Tout n'est pas rose cependant, l'interprétation est assez caricaturale et les éclairages choisi par Mendez (le rouge et le bleu) finissent par filer le mal de tête (n'est pas Argento qui veut...) Sans compter que le DVD français ne propose qu'une version canadienne de piètre qualité. Le montage est également un peu brouillon. Mais il ne faut pas bouder son plaisir. Pour une fois que les années 90 ont réussi à engendrer autre chose qu'un film de genre tiédasse, autant foncer.

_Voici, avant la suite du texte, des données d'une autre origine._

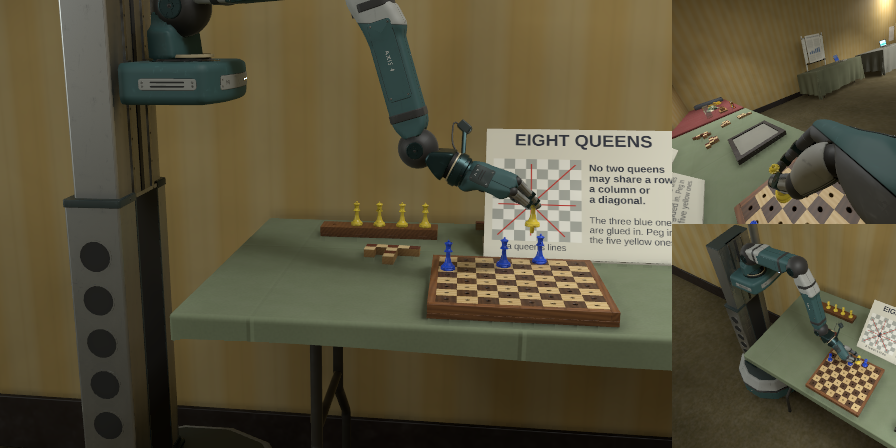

Kill the cheerleader... Kill the world !

La conclusion de

Ce premier film de Mike Mendez ne fait vraiment pas dans la dentelle. le jeune réalisateur aime la transgression, sous toutes ses formes. Sexe et violence, voilà les fils conducteurs de Serial Killers, une petite production tournée pour moins de 100000$ dans la maison du scénariste. Un film plein de références et de clin d'oeils au cinéma de genre que Mendez adule (et qui sera encore plus évident dans sa deuxième réalisation : Le Couvent). Un film un peu bancal dans sa réalisation, mais 100% honnête.